Not long ago, I told a friend of mine that she had ‘joined the Woman Club’ after she woke up in bed with a man she didn’t know very well, who had his fingers inside her. It was a second date, they’d been drinking together and ended up back at his. She told him she didn’t want to do anything and he waited until she fell asleep to decide that he knew better. She rang me crying the next day, furious, ashamed, and adamant she wasn’t going to do anything about it. Partly because she knew she would be blamed for being there at all, and partly because of what we have just seen done in the Ched Evans rape case.

On Friday 14th October, the footballer was found not guilty of rape, almost exactly two years after his release from prison for the crime. It’s the end of a very expensive campaign from the footballer to ‘clear his name’, and it’s included multiple private investigators and a £50,000 reward for anyone who could help lead to his acquittal. The ‘new evidence’, that allowed the case to be reopened, consisted of two men who came forward to describe casual sex they’d had with the 19-year-old waitress.
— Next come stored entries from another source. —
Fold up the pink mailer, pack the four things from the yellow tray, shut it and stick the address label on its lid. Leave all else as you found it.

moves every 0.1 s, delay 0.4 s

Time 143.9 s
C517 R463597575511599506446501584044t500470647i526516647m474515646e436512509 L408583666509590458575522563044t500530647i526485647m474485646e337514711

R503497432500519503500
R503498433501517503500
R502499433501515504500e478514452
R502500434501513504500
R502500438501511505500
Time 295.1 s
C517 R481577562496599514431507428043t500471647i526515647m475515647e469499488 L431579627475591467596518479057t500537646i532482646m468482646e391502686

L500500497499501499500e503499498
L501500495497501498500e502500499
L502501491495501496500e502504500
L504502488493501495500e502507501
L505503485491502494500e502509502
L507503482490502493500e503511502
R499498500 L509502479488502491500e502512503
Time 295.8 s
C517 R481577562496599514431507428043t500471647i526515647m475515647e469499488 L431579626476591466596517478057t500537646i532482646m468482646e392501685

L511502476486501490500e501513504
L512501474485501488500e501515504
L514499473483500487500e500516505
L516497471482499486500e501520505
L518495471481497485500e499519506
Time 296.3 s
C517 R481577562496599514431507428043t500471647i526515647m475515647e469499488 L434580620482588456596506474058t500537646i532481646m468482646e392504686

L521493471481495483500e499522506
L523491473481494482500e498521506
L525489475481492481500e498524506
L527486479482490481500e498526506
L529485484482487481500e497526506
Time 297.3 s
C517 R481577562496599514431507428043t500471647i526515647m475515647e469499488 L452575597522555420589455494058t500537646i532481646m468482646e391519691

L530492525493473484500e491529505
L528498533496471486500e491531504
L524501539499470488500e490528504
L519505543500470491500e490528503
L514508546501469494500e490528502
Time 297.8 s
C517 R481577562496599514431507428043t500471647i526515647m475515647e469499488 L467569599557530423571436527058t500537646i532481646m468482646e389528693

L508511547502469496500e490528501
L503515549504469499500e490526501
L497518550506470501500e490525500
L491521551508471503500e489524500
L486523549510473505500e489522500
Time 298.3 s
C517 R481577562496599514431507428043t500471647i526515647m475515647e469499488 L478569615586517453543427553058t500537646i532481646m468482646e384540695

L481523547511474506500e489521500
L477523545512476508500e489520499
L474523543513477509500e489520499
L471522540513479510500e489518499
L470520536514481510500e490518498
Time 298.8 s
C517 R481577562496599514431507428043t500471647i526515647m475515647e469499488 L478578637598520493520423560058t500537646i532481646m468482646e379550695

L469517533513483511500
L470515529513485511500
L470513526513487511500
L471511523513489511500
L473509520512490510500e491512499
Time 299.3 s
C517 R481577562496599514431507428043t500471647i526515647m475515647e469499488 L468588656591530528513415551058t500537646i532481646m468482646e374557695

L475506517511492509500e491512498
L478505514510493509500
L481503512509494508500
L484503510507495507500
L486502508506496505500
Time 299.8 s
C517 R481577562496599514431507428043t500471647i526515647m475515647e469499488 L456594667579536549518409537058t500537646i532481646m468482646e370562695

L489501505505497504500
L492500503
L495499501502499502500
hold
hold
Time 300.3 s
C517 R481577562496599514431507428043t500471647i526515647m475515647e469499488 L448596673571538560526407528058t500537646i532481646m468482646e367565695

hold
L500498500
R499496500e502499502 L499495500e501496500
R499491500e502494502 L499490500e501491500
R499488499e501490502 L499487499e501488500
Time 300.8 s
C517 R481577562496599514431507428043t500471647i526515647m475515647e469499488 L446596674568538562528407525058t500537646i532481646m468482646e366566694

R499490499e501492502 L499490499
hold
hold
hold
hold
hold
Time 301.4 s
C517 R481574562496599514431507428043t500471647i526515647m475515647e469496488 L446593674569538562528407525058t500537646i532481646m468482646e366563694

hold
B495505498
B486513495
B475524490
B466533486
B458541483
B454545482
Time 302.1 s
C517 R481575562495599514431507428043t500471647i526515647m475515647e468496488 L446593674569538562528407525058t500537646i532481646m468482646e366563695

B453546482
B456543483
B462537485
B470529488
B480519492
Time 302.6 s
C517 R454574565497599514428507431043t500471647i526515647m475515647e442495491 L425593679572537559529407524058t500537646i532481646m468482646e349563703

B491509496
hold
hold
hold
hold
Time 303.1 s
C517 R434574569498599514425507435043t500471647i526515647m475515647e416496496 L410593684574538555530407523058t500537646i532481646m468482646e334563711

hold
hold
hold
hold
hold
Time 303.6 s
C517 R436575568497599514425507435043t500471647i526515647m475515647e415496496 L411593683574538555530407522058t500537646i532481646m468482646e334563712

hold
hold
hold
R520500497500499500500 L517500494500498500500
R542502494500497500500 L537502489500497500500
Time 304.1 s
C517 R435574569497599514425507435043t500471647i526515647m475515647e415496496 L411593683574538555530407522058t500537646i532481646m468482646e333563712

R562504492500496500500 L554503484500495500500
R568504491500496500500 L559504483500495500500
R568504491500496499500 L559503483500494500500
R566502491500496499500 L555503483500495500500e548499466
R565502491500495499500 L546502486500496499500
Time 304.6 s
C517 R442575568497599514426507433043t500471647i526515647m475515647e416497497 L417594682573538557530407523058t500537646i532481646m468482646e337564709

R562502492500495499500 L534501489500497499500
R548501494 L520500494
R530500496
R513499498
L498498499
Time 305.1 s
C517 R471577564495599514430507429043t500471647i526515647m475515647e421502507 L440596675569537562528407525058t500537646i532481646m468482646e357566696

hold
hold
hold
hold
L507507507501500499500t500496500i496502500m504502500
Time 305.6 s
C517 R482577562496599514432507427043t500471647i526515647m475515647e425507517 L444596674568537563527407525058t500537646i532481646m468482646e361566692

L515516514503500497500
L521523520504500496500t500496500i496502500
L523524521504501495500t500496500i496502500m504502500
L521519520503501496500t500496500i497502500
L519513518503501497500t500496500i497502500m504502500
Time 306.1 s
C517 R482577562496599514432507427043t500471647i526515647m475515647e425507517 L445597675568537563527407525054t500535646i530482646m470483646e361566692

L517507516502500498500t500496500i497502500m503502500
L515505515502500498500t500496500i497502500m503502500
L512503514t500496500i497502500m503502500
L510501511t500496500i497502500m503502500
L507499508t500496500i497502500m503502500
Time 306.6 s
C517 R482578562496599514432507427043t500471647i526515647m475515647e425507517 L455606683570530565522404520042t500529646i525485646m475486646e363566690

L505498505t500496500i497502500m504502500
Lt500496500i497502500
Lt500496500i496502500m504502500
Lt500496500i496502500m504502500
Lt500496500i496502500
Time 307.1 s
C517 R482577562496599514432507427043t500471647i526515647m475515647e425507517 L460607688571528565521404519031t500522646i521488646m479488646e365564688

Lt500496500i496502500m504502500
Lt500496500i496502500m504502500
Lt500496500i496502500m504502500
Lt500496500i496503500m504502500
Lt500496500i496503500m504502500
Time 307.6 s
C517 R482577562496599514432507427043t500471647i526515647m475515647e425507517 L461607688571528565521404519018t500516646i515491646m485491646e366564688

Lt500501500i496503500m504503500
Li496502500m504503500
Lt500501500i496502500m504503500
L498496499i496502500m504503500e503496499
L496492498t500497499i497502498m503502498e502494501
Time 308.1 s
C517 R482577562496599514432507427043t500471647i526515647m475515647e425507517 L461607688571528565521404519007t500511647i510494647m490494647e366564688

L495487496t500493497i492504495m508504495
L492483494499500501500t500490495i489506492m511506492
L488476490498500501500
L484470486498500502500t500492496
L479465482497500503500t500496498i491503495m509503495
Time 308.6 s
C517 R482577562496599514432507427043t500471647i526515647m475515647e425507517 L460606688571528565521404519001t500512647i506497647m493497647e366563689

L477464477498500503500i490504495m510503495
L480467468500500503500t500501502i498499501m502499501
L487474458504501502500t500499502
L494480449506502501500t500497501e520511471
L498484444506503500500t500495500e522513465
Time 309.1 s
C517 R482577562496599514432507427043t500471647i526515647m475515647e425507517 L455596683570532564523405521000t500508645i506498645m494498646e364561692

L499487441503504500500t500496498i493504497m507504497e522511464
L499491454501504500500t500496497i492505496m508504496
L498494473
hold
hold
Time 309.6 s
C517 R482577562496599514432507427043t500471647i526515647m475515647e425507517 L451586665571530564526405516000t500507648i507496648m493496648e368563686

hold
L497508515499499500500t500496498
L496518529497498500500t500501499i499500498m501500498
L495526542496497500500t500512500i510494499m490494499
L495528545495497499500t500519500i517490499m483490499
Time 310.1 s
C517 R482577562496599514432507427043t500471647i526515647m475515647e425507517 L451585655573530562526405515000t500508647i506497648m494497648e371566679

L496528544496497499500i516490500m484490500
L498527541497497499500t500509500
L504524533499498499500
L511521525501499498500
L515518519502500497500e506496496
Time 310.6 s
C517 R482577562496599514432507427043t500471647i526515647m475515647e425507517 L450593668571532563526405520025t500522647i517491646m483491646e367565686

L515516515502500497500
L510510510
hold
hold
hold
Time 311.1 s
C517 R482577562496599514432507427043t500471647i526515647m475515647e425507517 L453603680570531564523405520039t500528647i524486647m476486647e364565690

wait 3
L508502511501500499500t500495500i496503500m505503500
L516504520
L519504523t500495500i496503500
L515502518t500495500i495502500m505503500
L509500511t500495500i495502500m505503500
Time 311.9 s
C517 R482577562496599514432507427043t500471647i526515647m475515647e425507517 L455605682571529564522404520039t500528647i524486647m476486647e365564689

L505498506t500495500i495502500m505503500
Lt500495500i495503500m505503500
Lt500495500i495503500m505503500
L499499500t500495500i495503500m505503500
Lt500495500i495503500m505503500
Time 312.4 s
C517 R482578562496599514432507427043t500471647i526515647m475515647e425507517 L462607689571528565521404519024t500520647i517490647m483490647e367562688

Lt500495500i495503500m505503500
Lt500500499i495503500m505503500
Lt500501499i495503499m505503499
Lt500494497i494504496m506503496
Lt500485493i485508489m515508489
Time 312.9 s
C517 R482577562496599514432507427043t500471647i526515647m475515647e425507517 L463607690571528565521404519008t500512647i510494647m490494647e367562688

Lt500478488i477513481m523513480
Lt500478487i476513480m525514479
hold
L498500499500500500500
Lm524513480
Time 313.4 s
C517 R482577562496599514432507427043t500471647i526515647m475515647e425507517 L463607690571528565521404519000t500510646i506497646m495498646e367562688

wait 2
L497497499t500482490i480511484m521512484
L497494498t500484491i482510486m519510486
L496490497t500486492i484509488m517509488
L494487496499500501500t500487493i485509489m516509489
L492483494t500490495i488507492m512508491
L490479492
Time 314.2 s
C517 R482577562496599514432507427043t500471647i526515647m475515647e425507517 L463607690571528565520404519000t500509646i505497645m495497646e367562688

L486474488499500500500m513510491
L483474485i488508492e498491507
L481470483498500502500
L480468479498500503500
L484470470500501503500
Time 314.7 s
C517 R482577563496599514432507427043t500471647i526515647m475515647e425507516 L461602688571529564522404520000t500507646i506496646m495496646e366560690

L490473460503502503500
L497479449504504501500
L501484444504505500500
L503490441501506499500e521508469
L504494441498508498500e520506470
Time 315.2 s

As a consequence – and it is still very, very difficult to understand this – her sexual history was heard in court. Her sexual preferences grilled under oath.

After it was over, outside the court, Evans’ representative read out his statement, about the night that ‘changed my life… forever,’ saying, ‘My innocence has now been established.’

Legally, they found him not guilty – meaning the jurors couldn’t be certain beyond reasonable doubt that he did it – but morally innocent? Nothing about Evans’ actions in the early hours of 30 May 2011 were innocent. In case you’ve missed the horrible detail; after a night out in north Wales with his friend and fellow footballer, Clayton McDonald, Evans went to a kebab shop. CCTV footage shows him in there, pointing at the unnamed girl, who is falling over drunk inside the shop. McDonald later got in a taxi with her, texting Evans that he ‘got a bird’. Evans followed them back to the hotel shortly afterwards, lying to staff in order to get an extra room key. He sent his two friends round the side of the building, to watch from a window. Evans let himself in, had sex with the woman, and left via the fire exit, without – he admits – saying one single word to her before, during or afterwards.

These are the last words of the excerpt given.